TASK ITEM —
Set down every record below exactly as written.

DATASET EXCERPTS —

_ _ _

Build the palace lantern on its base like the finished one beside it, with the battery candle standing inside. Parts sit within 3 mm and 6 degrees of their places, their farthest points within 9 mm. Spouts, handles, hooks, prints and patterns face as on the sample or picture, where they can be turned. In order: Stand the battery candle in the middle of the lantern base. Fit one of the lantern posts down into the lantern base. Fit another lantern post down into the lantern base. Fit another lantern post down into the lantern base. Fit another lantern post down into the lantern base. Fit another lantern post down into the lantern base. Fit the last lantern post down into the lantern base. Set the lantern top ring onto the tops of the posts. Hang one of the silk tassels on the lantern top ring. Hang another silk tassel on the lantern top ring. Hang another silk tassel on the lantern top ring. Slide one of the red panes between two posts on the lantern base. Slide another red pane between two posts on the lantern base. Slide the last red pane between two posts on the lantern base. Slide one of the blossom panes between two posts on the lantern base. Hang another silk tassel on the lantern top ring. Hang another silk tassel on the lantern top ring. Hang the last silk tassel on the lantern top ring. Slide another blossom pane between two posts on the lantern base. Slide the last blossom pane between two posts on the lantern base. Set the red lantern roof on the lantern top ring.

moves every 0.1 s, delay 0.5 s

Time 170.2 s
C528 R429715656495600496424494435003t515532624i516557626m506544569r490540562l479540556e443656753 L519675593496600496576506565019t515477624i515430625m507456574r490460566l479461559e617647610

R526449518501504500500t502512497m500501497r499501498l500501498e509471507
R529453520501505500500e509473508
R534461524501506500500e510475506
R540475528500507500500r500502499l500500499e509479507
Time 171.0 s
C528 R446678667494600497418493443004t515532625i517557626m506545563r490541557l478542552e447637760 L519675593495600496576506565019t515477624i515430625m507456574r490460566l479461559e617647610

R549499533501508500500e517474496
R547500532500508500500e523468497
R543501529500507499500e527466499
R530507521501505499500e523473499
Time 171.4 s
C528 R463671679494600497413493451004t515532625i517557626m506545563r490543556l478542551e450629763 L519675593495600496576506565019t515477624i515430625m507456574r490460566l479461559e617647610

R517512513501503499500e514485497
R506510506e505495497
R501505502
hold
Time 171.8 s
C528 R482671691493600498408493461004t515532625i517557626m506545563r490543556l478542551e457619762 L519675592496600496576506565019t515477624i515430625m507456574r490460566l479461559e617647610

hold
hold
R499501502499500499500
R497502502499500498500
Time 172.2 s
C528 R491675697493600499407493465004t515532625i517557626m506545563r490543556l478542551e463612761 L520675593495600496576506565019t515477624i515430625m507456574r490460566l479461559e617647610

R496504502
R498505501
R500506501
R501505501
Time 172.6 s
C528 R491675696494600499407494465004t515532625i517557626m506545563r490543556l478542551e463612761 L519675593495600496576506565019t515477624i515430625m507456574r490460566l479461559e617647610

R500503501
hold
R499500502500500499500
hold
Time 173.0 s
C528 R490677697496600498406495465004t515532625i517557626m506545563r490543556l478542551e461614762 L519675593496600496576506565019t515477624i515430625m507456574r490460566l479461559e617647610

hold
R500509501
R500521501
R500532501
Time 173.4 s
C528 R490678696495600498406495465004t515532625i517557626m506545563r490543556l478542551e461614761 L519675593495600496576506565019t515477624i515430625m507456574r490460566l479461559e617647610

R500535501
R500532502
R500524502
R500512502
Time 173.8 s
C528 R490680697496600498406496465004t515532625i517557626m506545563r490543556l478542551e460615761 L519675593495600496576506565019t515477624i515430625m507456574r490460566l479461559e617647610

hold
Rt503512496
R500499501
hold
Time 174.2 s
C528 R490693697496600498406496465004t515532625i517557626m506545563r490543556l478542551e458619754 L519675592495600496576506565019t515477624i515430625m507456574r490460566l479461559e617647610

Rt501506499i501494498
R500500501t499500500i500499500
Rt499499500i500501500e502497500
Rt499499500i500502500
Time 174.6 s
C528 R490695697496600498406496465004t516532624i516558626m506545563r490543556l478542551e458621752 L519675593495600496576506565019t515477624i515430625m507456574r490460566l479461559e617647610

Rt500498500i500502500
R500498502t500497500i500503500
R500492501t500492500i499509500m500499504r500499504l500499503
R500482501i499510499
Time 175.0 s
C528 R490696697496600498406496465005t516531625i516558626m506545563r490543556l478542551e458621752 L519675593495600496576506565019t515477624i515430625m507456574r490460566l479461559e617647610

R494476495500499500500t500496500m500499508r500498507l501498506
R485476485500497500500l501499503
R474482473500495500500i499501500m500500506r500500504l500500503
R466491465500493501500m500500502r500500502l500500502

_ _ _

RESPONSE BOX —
Build the palace lantern on its base like the finished one beside it, with the battery candle standing inside. Parts sit within 3 mm and 6 degrees of their places, their farthest points within 9 mm. Spouts, handles, hooks, prints and patterns face as on the sample or picture, where they can be turned. In order: Stand the battery candle in the middle of the lantern base. Fit one of the lantern posts down into the lantern base. Fit another lantern post down into the lantern base. Fit another lantern post down into the lantern base. Fit another lantern post down into the lantern base. Fit another lantern post down into the lantern base. Fit the last lantern post down into the lantern base. Set the lantern top ring onto the tops of the posts. Hang one of the silk tassels on the lantern top ring. Hang another silk tassel on the lantern top ring. Hang another silk tassel on the lantern top ring. Slide one of the red panes between two posts on the lantern base. Slide another red pane between two posts on the lantern base. Slide the last red pane between two posts on the lantern base. Slide one of the blossom panes between two posts on the lantern base. Hang another silk tassel on the lantern top ring. Hang another silk tassel on the lantern top ring. Hang the last silk tassel on the lantern top ring. Slide another blossom pane between two posts on the lantern base. Slide the last blossom pane between two posts on the lantern base. Set the red lantern roof on the lantern top ring.

moves every 0.1 s, delay 0.5 s

Time 170.2 s
C528 R429715656495600496424494435003t515532624i516557626m506544569r490540562l479540556e443656753 L519675593496600496576506565019t515477624i515430625m507456574r490460566l479461559e617647610

R526449518501504500500t502512497m500501497r499501498l500501498e509471507
R529453520501505500500e509473508
R534461524501506500500e510475506
R540475528500507500500r500502499l500500499e509479507
Time 171.0 s
C528 R446678667494600497418493443004t515532625i517557626m506545563r490541557l478542552e447637760 L519675593495600496576506565019t515477624i515430625m507456574r490460566l479461559e617647610

R549499533501508500500e517474496
R547500532500508500500e523468497
R543501529500507499500e527466499
R530507521501505499500e523473499
Time 171.4 s
C528 R463671679494600497413493451004t515532625i517557626m506545563r490543556l478542551e450629763 L519675593495600496576506565019t515477624i515430625m507456574r490460566l479461559e617647610

R517512513501503499500e514485497
R506510506e505495497
R501505502
hold
Time 171.8 s
C528 R482671691493600498408493461004t515532625i517557626m506545563r490543556l478542551e457619762 L519675592496600496576506565019t515477624i515430625m507456574r490460566l479461559e617647610

hold
hold
R499501502499500499500
R497502502499500498500
Time 172.2 s
C528 R491675697493600499407493465004t515532625i517557626m506545563r490543556l478542551e463612761 L520675593495600496576506565019t515477624i515430625m507456574r490460566l479461559e617647610

R496504502
R498505501
R500506501
R501505501
Time 172.6 s
C528 R491675696494600499407494465004t515532625i517557626m506545563r490543556l478542551e463612761 L519675593495600496576506565019t515477624i515430625m507456574r490460566l479461559e617647610

R500503501
hold
R499500502500500499500
hold
Time 173.0 s
C528 R490677697496600498406495465004t515532625i517557626m506545563r490543556l478542551e461614762 L519675593496600496576506565019t515477624i515430625m507456574r490460566l479461559e617647610

hold
R500509501
R500521501
R500532501
Time 173.4 s
C528 R490678696495600498406495465004t515532625i517557626m506545563r490543556l478542551e461614761 L519675593495600496576506565019t515477624i515430625m507456574r490460566l479461559e617647610

R500535501
R500532502
R500524502
R500512502
Time 173.8 s
C528 R490680697496600498406496465004t515532625i517557626m506545563r490543556l478542551e460615761 L519675593495600496576506565019t515477624i515430625m507456574r490460566l479461559e617647610

hold
Rt503512496
R500499501
hold
Time 174.2 s
C528 R490693697496600498406496465004t515532625i517557626m506545563r490543556l478542551e458619754 L519675592495600496576506565019t515477624i515430625m507456574r490460566l479461559e617647610

Rt501506499i501494498
R500500501t499500500i500499500
Rt499499500i500501500e502497500
Rt499499500i500502500
Time 174.6 s
C528 R490695697496600498406496465004t516532624i516558626m506545563r490543556l478542551e458621752 L519675593495600496576506565019t515477624i515430625m507456574r490460566l479461559e617647610

Rt500498500i500502500
R500498502t500497500i500503500
R500492501t500492500i499509500m500499504r500499504l500499503
R500482501i499510499
Time 175.0 s
C528 R490696697496600498406496465005t516531625i516558626m506545563r490543556l478542551e458621752 L519675593495600496576506565019t515477624i515430625m507456574r490460566l479461559e617647610

R494476495500499500500t500496500m500499508r500498507l501498506
R485476485500497500500l501499503
R474482473500495500500i499501500m500500506r500500504l500500503
R466491465500493501500m500500502r500500502l500500502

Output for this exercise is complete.